Lauren Groff


Lauren Groff is an American novelist and short story writer. She has written three novels and two short story collections.

Biography

Groff was born and raised in Cooperstown, New York. She graduated from Amherst College and from the University of Wisconsin–Madison with a Master of Fine Arts degree in fiction.

Career

Groff's first novel, The Monsters of Templeton, was published by Hyperion on February 5, 2008 and debuted on the New York Times bestseller list. It was well received by Stephen King, who read it before publication and wrote an early review in Entertainment Weekly. It was shortlisted for the Orange Prize for New Writers in 2008, and was named one of the Best Books of 2008 by Amazon.com and the San Francisco Chronicle.
The Monsters of Templeton is a contemporary tale about coming home to Templeton, a representation of Cooperstown, New York. It is interspersed with voices from characters drawn from the town's history as well as James Fenimore Cooper's The Pioneers, which is also set in a fictionalized Cooperstown which he also calls Templeton.
Her first collection of short stories Delicate Edible Birds, was released in January 2009. It featured stories Groff published in the New Yorker, the Atlantic Monthly, Five Points, Ploughshares, and the anthologies Best New American Voices 2008, Pushcart Prize XXXII, and Best American Short Stories 2007, 2010 and 2014 editions.
Her second novel, Arcadia, was released in March 2012 and tells the story of the first child born in a fictional 1960s commune in upstate New York. A New York Times and Booksense bestseller, it received favorable reviews from the New York Times Sunday Book Review, The Washington Post, and The Miami Herald. The novel was recognized as one of the Best Books of 2012 by The New York Times The Washington Post, NPR, Vogue, The Globe and Mail, Christian Science Monitor, and Kirkus Reviews.
Her third novel, Fates and Furies, was released in September 2015 and was also a New York Times and Booksense bestseller.
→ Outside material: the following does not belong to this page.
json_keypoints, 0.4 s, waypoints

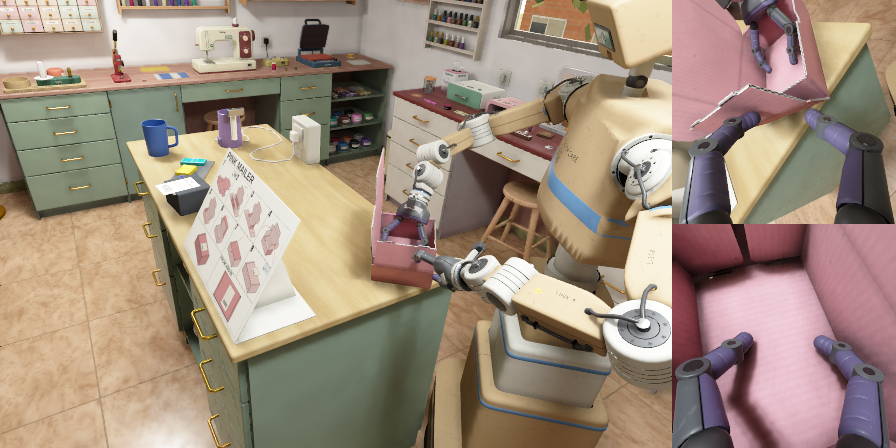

Fates and Furies is a portrait of a 24-year marriage from two points of view, first the husband's and then the wife's. It was nominated for the 2015 National Book Award for Fiction, the 2015 National Book Critics Circle Award for Fiction, and was featured in numerous "Best of 2015" fiction lists, including the selection by Amazon.com as the Best Book of 2015. President Barack Obama chose it as his favorite book of 2015.
In 2017, she was named by Granta Magazine as one of the Best of Young American Novelists of her generation. In 2018, she received a Guggenheim fellowship in Fiction.
Groff's fifth book, a short story collection titled Florida, was released in June 2018. Florida was the winner of The Story Prize for short story collections published in 2018. It was also a finalist for the 2018 National Book Award for Fiction.

Personal life

Groff is married with two children and currently lives in Gainesville, Florida. Groff's sister is the Olympic Triathlete Sarah True.